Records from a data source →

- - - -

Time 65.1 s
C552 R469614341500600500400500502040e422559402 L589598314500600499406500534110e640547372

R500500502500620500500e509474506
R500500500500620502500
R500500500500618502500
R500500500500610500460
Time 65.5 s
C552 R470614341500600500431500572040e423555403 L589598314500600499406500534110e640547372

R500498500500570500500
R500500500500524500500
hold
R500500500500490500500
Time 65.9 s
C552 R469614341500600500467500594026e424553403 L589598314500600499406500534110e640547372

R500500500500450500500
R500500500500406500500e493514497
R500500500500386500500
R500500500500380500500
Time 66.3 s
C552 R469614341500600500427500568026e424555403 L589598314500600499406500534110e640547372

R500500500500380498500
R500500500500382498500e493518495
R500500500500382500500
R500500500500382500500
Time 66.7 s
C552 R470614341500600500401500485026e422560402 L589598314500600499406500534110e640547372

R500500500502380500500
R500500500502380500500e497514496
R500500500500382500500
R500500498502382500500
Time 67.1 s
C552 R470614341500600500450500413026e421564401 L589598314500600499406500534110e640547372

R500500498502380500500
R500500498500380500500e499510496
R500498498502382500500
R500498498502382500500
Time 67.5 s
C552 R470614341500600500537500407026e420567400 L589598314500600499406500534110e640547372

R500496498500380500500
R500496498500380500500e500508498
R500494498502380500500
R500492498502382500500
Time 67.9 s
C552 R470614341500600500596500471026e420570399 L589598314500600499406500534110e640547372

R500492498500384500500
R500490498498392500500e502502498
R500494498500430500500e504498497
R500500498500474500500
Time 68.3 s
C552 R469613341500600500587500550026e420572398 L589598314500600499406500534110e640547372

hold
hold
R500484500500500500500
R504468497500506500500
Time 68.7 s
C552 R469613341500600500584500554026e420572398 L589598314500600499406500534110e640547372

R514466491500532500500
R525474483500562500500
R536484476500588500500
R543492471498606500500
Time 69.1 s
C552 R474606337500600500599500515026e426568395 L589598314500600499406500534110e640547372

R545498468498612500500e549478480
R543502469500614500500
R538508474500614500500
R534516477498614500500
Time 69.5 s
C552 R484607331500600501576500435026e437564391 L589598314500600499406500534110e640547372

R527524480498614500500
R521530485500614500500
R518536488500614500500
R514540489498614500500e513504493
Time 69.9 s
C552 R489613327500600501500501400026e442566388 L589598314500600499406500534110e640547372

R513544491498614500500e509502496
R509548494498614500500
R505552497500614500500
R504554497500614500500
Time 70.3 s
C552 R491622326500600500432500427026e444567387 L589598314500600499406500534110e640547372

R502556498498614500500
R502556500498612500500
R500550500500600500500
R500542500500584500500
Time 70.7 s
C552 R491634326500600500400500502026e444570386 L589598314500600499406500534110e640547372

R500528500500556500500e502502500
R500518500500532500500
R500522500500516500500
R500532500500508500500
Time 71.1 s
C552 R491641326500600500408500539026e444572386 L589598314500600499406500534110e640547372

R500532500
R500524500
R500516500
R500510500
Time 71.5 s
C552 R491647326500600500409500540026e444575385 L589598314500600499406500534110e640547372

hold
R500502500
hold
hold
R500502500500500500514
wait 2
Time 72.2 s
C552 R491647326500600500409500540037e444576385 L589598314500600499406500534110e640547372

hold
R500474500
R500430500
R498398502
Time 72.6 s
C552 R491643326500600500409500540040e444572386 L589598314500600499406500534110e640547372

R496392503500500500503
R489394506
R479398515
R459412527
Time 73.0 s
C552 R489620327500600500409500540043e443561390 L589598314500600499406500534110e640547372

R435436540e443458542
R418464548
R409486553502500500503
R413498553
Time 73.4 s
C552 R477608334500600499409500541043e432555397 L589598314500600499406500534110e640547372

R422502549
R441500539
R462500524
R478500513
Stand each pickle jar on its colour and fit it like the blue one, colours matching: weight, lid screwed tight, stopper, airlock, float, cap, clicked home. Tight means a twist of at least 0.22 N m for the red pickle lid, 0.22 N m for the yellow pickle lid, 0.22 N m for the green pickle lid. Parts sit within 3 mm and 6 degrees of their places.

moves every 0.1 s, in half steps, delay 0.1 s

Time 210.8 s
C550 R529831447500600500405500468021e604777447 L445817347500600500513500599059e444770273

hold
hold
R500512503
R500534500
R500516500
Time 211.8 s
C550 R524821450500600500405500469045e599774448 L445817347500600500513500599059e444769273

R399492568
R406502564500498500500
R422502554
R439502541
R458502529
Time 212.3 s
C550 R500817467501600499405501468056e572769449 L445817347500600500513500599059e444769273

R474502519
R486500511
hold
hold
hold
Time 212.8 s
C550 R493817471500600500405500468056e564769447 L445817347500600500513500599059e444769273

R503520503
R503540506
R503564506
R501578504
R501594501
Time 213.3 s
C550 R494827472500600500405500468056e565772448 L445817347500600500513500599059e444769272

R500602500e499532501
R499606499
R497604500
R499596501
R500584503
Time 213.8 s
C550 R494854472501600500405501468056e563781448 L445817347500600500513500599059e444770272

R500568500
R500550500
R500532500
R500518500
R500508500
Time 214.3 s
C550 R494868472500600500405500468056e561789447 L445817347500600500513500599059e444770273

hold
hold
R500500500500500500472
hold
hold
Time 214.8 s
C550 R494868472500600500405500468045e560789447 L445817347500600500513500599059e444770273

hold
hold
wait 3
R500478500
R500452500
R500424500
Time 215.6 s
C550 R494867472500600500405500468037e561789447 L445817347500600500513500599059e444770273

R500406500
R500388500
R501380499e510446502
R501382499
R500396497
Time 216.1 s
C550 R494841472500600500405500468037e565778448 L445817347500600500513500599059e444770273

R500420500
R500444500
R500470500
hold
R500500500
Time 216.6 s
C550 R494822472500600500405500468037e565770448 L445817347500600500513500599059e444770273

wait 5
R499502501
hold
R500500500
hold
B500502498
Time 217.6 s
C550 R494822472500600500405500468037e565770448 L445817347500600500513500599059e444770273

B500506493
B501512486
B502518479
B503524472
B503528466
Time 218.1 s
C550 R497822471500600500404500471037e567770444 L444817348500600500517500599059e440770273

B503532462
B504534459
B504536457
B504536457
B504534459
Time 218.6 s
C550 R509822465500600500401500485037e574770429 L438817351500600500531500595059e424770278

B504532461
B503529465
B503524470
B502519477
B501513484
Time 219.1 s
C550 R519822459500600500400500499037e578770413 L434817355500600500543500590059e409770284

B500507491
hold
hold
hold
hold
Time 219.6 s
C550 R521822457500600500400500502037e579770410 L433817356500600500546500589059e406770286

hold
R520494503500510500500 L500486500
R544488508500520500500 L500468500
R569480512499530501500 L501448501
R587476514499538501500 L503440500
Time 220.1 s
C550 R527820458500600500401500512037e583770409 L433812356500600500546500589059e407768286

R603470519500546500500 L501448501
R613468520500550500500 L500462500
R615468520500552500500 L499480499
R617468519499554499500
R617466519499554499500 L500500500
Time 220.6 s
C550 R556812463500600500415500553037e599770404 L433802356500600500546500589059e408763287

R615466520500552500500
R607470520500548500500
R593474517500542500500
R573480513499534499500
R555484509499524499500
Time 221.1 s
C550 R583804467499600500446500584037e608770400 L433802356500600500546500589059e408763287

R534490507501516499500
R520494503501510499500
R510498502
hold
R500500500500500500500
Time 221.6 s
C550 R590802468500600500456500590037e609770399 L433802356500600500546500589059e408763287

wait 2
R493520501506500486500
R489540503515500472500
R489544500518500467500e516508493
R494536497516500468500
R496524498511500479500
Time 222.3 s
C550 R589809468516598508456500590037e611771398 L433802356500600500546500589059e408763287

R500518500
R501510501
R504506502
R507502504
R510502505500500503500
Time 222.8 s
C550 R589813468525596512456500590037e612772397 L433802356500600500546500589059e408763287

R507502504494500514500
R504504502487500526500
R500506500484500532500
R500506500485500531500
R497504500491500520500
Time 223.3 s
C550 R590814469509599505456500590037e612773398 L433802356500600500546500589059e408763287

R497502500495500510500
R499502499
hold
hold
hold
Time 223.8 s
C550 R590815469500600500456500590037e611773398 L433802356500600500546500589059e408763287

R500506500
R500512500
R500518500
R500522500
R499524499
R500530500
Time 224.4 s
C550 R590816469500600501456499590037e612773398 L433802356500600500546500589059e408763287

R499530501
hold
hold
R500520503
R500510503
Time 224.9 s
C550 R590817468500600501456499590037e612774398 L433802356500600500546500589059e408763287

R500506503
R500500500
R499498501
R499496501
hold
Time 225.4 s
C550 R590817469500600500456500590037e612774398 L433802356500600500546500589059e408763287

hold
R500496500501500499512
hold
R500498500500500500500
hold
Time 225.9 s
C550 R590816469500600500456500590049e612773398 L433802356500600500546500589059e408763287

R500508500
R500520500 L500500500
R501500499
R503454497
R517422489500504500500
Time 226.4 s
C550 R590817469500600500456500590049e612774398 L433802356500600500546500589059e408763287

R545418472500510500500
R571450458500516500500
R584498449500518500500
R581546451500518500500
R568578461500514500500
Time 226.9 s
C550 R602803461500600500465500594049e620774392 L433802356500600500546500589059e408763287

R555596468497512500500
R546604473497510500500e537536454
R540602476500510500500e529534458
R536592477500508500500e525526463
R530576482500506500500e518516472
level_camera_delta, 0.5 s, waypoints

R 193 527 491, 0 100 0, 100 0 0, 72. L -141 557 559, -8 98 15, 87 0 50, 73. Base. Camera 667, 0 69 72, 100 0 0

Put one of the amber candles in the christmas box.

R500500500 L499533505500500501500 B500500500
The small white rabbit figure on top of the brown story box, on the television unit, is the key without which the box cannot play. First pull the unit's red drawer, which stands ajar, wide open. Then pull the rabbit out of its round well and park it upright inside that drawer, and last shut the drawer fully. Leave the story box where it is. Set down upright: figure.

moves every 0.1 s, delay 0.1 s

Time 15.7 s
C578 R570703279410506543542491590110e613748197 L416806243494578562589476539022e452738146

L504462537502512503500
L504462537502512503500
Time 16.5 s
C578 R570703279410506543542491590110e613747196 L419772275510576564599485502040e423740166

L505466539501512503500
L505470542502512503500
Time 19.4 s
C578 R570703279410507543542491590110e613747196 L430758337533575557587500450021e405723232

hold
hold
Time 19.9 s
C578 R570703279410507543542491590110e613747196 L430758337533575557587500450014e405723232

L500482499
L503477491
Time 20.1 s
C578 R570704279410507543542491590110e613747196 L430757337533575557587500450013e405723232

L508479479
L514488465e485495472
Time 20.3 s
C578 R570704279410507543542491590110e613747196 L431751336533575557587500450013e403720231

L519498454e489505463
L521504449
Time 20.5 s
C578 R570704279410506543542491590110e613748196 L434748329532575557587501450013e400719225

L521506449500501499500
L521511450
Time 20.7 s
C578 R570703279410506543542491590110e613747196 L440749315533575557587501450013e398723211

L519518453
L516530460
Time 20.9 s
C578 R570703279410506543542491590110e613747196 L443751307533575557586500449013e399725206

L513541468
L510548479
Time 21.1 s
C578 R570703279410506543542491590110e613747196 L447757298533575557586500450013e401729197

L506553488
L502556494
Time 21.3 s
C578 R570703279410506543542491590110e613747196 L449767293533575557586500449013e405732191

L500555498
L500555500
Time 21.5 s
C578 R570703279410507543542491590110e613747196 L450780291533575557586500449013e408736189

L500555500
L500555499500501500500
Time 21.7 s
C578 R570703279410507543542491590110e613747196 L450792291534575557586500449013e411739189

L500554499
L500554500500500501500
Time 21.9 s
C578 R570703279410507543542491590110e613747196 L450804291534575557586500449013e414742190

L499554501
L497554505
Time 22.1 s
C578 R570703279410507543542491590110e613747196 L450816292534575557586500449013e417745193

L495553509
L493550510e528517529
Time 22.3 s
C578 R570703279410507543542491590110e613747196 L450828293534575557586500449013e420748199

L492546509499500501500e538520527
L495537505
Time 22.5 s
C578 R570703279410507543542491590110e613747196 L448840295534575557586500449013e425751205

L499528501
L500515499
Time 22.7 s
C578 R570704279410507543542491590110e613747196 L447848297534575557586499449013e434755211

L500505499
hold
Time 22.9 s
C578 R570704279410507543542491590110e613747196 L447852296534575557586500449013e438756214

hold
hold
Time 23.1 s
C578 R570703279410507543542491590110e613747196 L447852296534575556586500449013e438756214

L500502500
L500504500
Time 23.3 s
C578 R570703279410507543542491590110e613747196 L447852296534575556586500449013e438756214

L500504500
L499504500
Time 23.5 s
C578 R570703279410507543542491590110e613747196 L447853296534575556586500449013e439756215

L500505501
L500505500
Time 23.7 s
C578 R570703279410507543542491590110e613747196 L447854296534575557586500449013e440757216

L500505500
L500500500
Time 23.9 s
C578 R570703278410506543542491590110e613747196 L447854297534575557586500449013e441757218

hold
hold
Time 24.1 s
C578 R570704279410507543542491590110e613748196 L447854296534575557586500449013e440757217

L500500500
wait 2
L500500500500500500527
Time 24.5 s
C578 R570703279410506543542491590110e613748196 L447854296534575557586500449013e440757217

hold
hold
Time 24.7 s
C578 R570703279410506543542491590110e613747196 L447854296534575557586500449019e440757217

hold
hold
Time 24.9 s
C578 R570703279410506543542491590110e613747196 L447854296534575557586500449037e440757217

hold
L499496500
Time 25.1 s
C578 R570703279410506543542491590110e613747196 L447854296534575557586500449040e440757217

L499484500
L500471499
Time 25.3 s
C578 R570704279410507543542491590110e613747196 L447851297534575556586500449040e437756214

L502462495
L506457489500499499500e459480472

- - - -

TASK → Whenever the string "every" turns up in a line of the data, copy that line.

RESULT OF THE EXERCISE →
moves every 0.1 s, in half steps, delay 0.1 s
moves every 0.1 s, delay 0.1 s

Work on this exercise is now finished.